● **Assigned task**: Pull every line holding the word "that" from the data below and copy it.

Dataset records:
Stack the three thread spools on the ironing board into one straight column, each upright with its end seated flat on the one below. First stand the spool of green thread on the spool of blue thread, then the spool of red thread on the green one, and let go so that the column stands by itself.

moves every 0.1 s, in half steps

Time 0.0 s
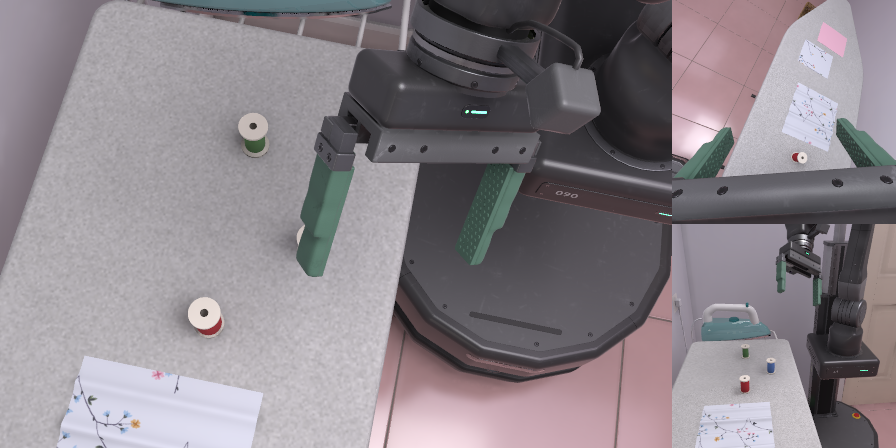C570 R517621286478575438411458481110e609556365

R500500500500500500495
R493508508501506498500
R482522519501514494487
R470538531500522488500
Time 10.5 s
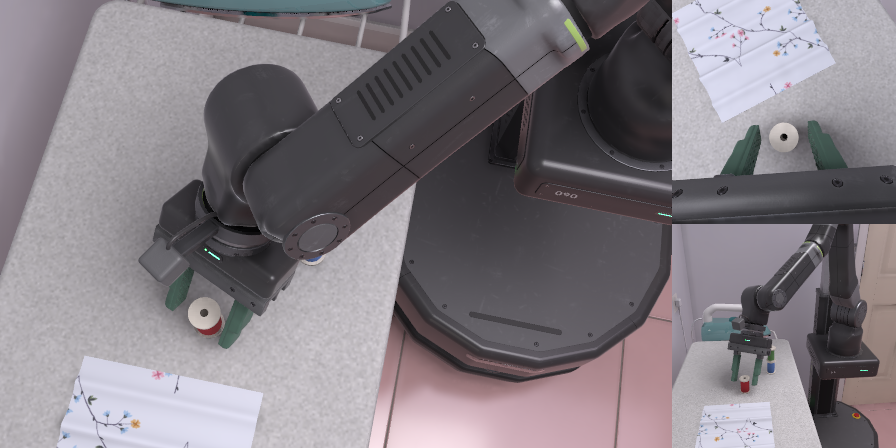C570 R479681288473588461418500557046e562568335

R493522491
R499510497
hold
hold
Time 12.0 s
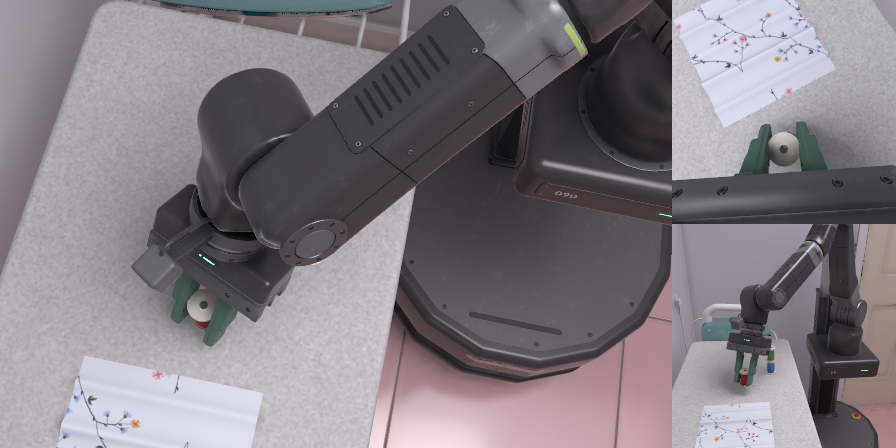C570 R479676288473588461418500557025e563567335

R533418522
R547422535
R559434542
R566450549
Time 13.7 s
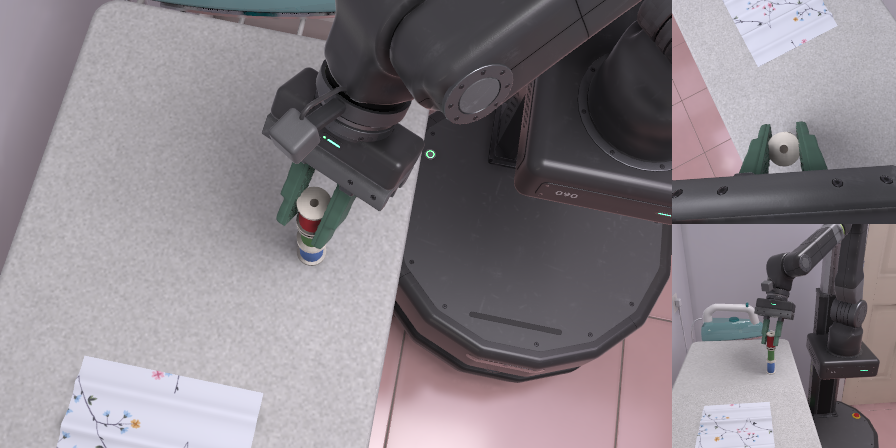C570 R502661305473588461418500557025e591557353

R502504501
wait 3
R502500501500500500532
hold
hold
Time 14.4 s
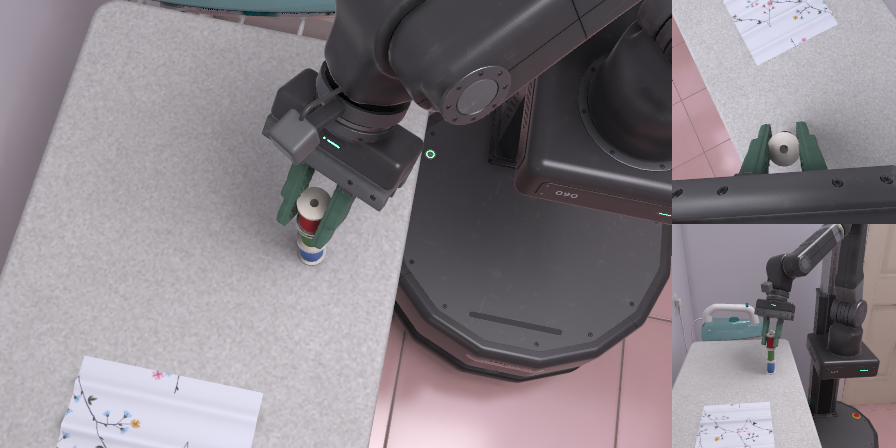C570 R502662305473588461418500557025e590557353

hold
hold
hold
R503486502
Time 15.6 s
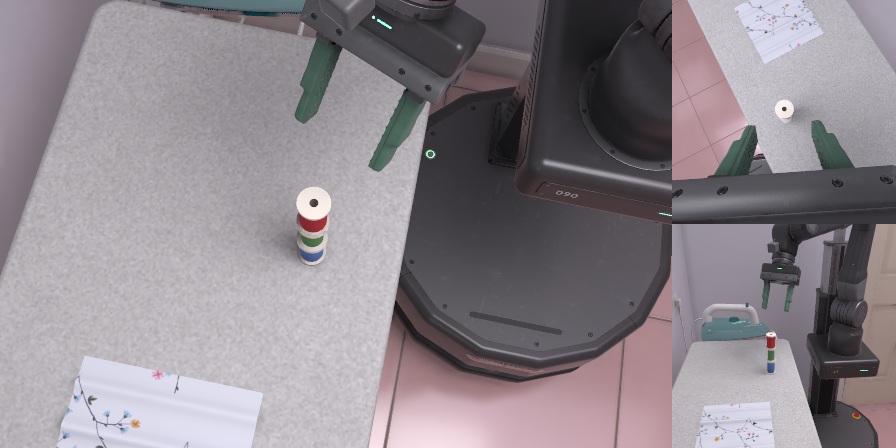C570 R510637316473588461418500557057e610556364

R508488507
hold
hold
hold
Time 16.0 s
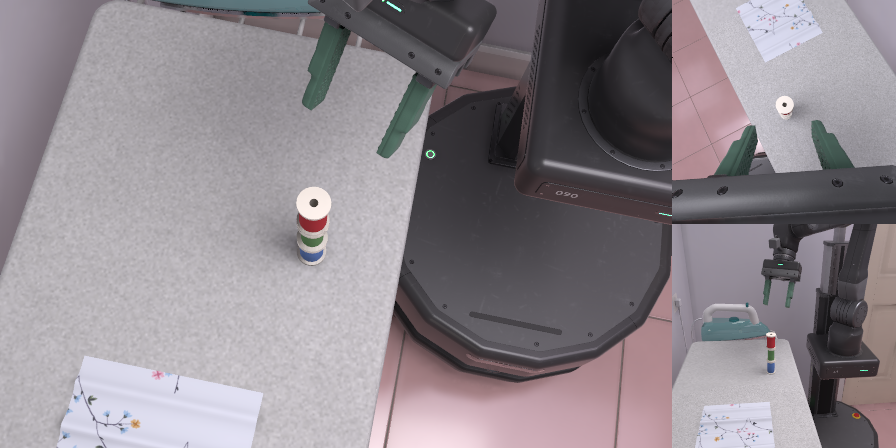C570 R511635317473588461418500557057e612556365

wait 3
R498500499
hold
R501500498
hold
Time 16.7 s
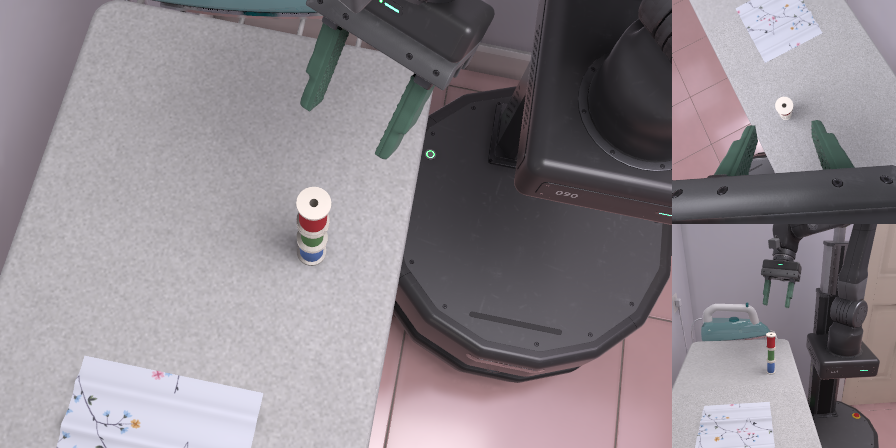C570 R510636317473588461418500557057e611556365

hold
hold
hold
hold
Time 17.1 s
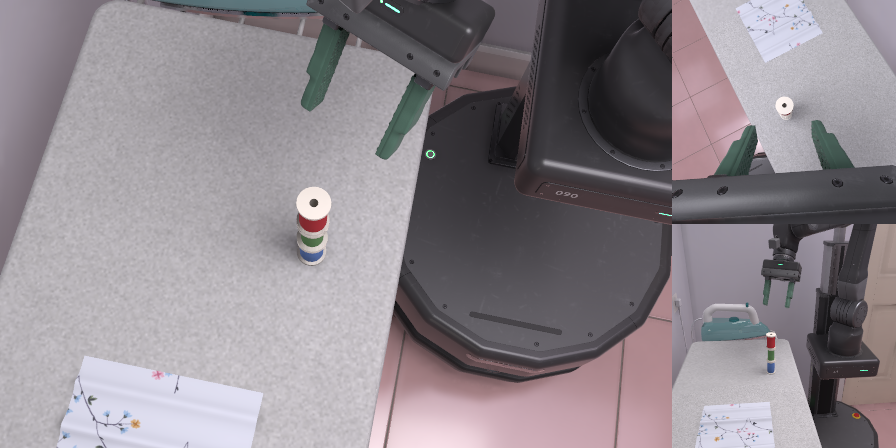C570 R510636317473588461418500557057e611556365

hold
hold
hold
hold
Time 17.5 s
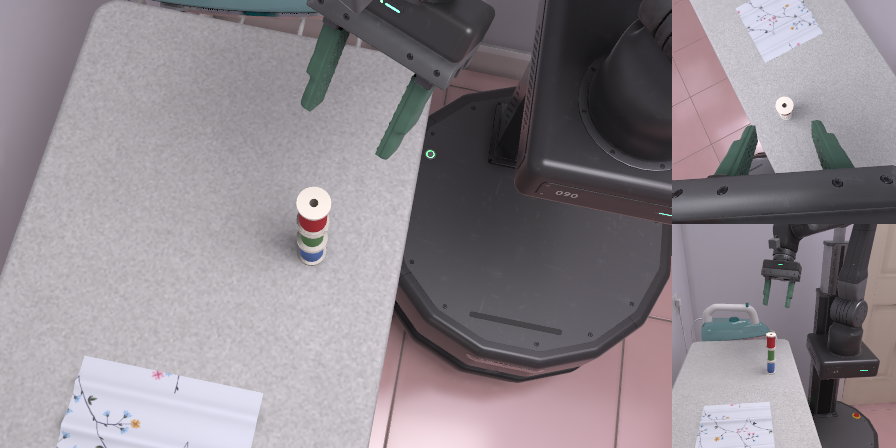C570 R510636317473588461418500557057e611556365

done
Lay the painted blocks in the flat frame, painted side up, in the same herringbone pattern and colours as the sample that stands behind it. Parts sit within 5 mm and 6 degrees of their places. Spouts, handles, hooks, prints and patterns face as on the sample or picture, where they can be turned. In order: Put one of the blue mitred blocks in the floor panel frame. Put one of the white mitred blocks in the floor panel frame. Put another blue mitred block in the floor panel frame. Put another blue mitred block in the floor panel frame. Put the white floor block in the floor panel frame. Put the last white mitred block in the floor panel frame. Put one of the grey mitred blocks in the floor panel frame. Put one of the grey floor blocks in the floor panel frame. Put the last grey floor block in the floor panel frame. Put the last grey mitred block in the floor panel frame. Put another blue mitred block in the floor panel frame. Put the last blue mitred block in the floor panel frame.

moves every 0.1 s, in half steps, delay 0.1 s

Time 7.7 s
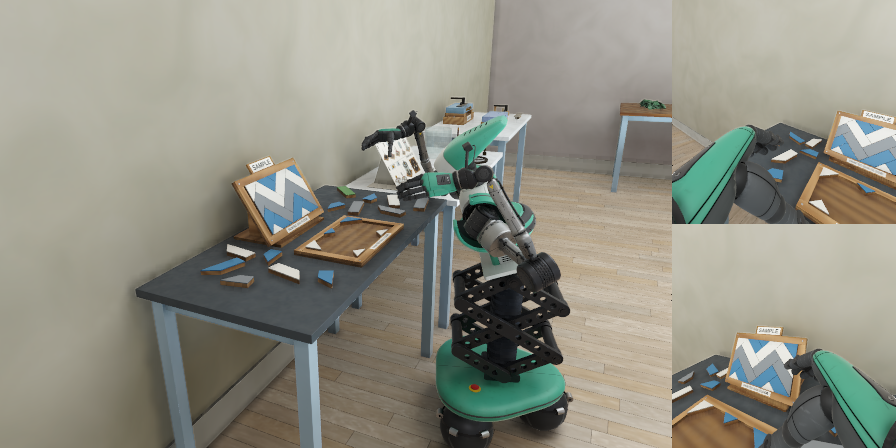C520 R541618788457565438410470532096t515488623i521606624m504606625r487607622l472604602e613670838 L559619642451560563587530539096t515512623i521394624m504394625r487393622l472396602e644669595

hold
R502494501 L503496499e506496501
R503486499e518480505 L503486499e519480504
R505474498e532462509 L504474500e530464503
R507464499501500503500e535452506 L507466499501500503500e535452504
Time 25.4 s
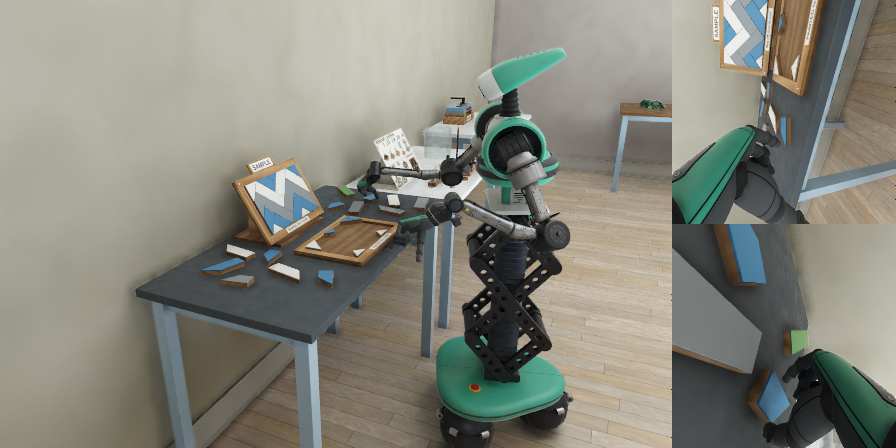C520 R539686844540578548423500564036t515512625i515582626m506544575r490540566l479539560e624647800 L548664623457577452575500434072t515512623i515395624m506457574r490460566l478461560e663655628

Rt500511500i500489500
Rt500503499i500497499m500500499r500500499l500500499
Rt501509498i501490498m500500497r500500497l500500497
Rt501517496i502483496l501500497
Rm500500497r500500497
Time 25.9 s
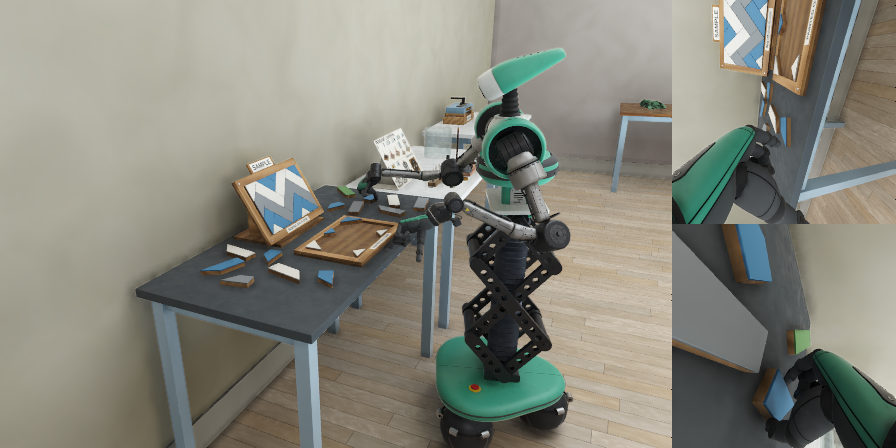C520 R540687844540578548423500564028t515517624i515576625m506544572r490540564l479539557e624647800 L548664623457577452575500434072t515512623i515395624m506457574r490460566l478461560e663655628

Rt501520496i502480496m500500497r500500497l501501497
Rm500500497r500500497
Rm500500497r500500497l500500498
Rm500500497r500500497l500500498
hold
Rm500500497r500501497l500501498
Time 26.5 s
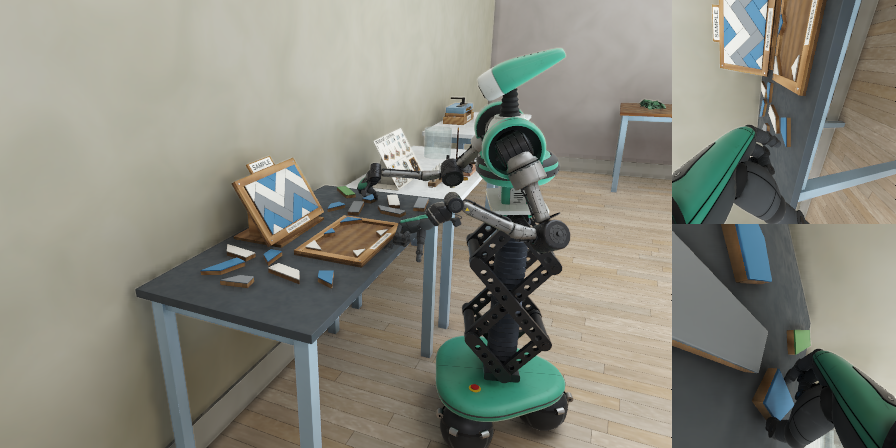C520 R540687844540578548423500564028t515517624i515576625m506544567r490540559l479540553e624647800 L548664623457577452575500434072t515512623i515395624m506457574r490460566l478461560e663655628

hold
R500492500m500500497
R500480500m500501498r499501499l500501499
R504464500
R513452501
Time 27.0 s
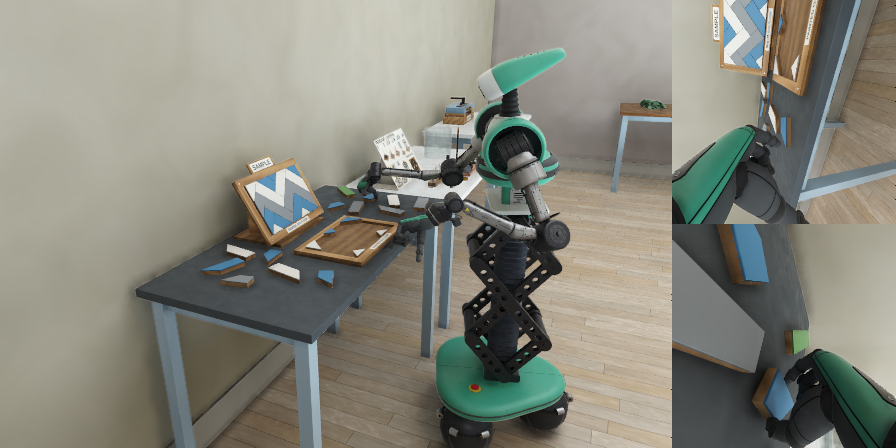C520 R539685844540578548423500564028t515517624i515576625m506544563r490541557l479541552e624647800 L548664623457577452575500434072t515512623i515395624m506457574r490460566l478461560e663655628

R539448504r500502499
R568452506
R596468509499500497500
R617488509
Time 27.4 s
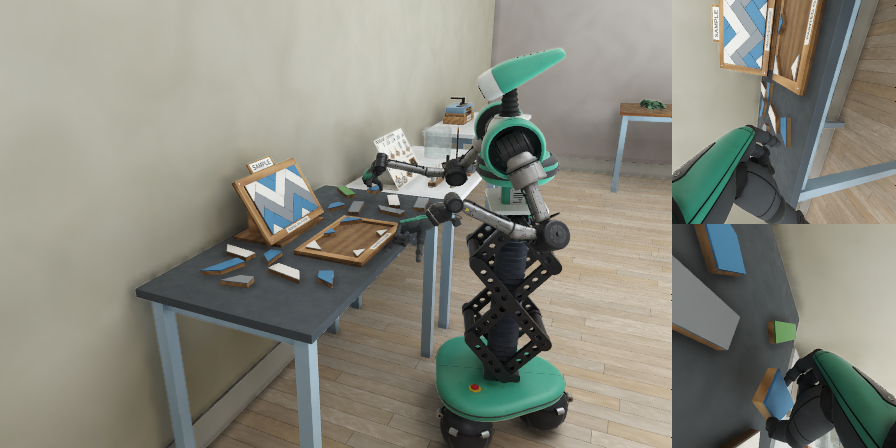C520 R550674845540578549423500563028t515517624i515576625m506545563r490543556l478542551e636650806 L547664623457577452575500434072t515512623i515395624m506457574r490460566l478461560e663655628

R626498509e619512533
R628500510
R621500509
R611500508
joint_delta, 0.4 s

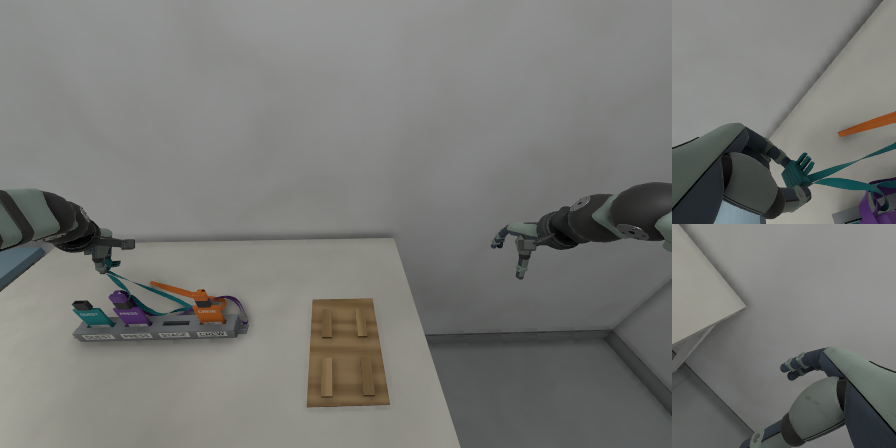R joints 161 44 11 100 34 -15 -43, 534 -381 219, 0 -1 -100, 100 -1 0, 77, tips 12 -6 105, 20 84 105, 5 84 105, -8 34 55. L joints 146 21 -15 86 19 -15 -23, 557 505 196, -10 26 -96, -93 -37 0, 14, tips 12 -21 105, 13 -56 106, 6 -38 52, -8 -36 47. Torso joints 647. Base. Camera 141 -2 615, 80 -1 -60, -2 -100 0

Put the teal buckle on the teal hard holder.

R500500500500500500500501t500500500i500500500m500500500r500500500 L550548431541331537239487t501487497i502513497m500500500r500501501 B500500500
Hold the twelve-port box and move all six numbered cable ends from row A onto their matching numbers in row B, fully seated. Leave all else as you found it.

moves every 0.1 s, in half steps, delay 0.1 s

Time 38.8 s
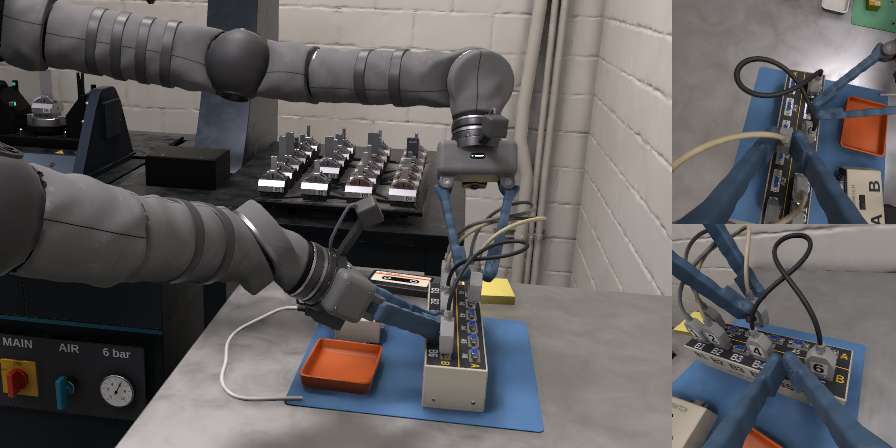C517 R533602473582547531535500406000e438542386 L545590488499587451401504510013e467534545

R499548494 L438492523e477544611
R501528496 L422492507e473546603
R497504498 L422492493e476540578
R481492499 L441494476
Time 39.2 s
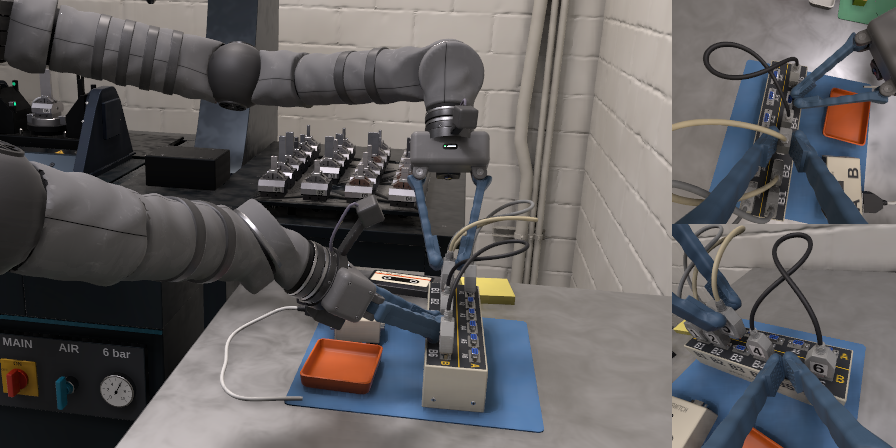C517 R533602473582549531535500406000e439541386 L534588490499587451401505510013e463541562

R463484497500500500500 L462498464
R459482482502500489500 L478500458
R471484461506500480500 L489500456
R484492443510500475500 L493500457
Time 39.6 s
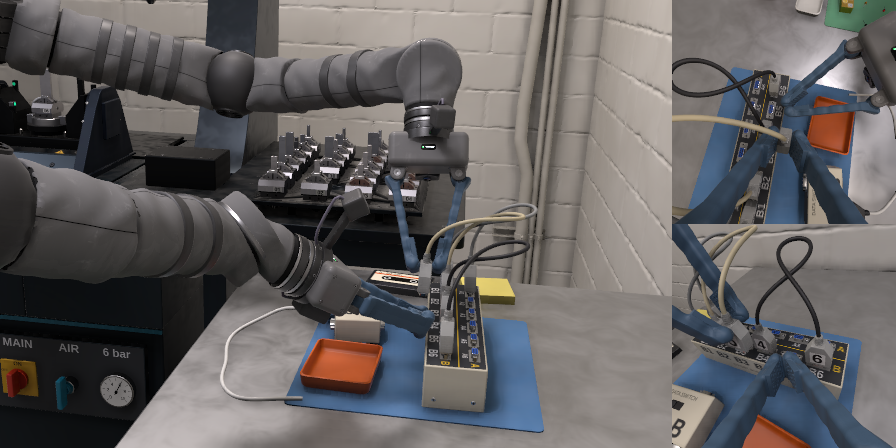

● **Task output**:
Stack the three thread spools on the ironing board into one straight column, each upright with its end seated flat on the one below. First stand the spool of green thread on the spool of blue thread, then the spool of red thread on the green one, and let go so that the column stands by itself.
Lay the painted blocks in the flat frame, painted side up, in the same herringbone pattern and colours as the sample that stands behind it. Parts sit within 5 mm and 6 degrees of their places. Spouts, handles, hooks, prints and patterns face as on the sample or picture, where they can be turned. In order: Put one of the blue mitred blocks in the floor panel frame. Put one of the white mitred blocks in the floor panel frame. Put another blue mitred block in the floor panel frame. Put another blue mitred block in the floor panel frame. Put the white floor block in the floor panel frame. Put the last white mitred block in the floor panel frame. Put one of the grey mitred blocks in the floor panel frame. Put one of the grey floor blocks in the floor panel frame. Put the last grey floor block in the floor panel frame. Put the last grey mitred block in the floor panel frame. Put another blue mitred block in the floor panel frame. Put the last blue mitred block in the floor panel frame.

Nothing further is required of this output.